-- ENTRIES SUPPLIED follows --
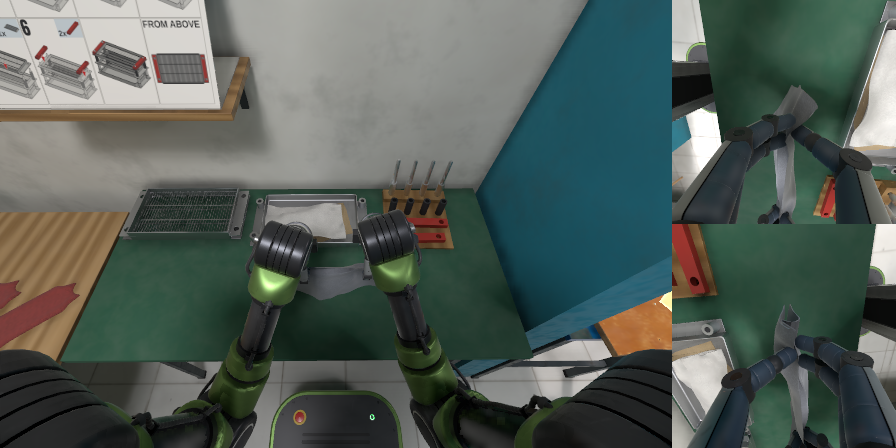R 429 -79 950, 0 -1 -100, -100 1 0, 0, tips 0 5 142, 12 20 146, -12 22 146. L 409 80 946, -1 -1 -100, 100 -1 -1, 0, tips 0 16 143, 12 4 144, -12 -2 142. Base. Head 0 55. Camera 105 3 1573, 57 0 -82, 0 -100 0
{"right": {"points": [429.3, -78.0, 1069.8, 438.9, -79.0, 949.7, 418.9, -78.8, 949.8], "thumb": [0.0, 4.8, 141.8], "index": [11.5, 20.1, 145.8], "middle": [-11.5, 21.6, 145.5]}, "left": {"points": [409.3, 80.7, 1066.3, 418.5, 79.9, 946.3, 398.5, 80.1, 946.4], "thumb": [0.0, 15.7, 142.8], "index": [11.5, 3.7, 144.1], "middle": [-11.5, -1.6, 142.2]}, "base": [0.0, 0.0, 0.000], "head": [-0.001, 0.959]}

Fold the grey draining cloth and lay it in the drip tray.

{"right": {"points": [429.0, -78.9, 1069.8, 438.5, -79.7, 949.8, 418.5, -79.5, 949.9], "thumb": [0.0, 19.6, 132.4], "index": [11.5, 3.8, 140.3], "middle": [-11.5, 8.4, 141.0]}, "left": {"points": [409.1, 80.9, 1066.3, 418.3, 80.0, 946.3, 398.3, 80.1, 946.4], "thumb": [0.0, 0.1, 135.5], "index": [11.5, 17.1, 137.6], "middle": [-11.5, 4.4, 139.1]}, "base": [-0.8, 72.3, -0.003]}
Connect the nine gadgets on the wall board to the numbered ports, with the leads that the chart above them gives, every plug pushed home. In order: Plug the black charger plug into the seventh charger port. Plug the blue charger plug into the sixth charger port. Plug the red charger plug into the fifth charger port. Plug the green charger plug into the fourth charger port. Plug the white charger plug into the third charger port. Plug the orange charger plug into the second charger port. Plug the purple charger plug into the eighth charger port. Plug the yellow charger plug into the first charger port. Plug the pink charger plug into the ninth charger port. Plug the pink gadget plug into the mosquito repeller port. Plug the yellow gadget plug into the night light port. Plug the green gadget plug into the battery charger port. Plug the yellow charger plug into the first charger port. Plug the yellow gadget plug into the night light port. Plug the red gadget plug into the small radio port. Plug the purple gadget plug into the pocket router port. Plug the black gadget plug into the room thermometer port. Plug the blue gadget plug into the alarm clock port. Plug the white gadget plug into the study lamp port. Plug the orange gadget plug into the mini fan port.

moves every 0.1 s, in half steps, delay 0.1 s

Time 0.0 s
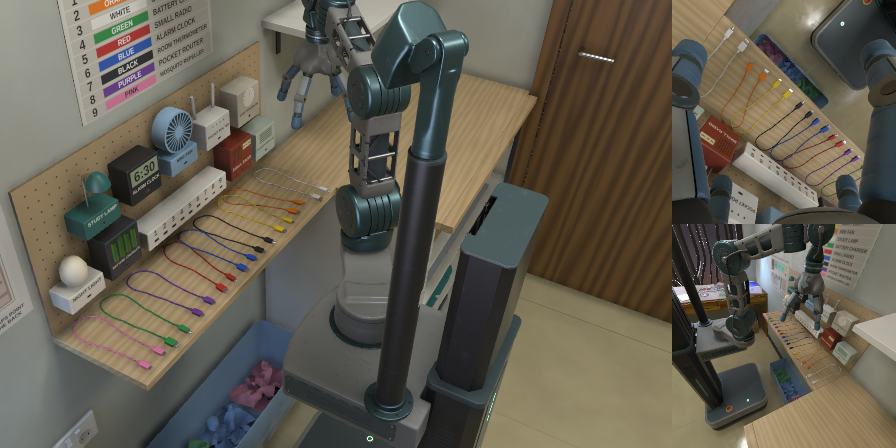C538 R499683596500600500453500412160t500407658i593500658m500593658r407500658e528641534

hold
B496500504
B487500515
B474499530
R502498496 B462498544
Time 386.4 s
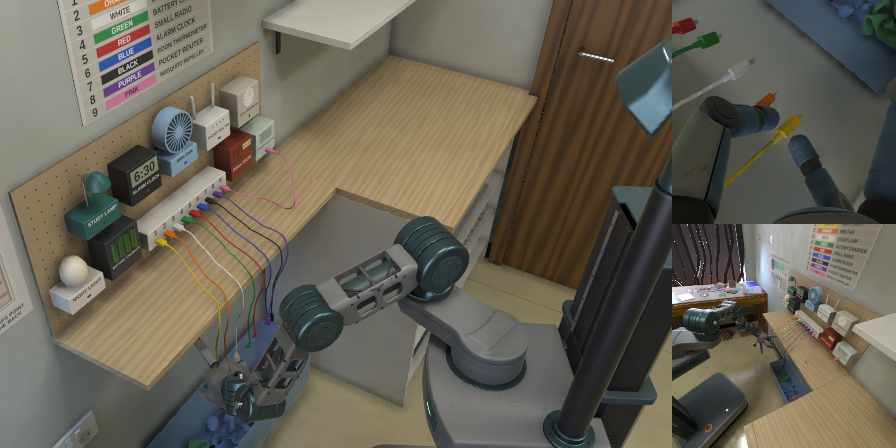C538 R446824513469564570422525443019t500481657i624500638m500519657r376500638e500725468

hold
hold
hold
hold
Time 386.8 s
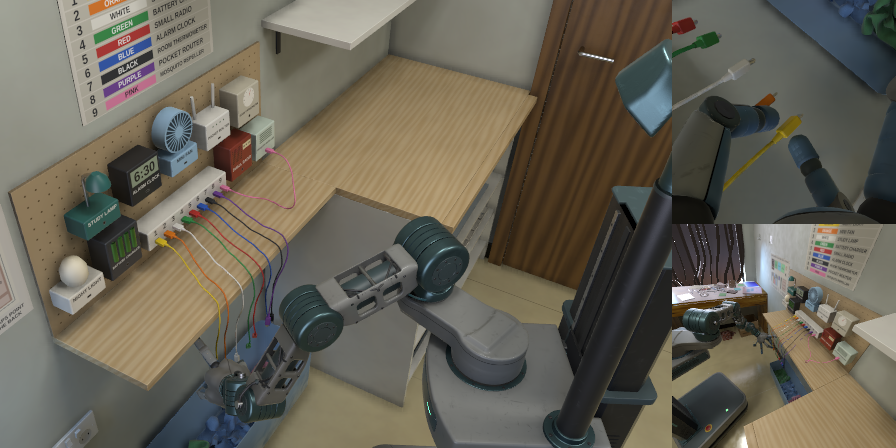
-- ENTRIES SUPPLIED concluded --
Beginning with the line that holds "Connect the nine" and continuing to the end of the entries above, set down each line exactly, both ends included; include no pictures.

Connect the nine gadgets on the wall board to the numbered ports, with the leads that the chart above them gives, every plug pushed home. In order: Plug the black charger plug into the seventh charger port. Plug the blue charger plug into the sixth charger port. Plug the red charger plug into the fifth charger port. Plug the green charger plug into the fourth charger port. Plug the white charger plug into the third charger port. Plug the orange charger plug into the second charger port. Plug the purple charger plug into the eighth charger port. Plug the yellow charger plug into the first charger port. Plug the pink charger plug into the ninth charger port. Plug the pink gadget plug into the mosquito repeller port. Plug the yellow gadget plug into the night light port. Plug the green gadget plug into the battery charger port. Plug the yellow charger plug into the first charger port. Plug the yellow gadget plug into the night light port. Plug the red gadget plug into the small radio port. Plug the purple gadget plug into the pocket router port. Plug the black gadget plug into the room thermometer port. Plug the blue gadget plug into the alarm clock port. Plug the white gadget plug into the study lamp port. Plug the orange gadget plug into the mini fan port.

moves every 0.1 s, in half steps, delay 0.1 s

Time 0.0 s
C538 R499683596500600500453500412160t500407658i593500658m500593658r407500658e528641534

hold
B496500504
B487500515
B474499530
R502498496 B462498544
Time 386.4 s
C538 R446824513469564570422525443019t500481657i624500638m500519657r376500638e500725468

hold
hold
hold
hold
Time 386.8 s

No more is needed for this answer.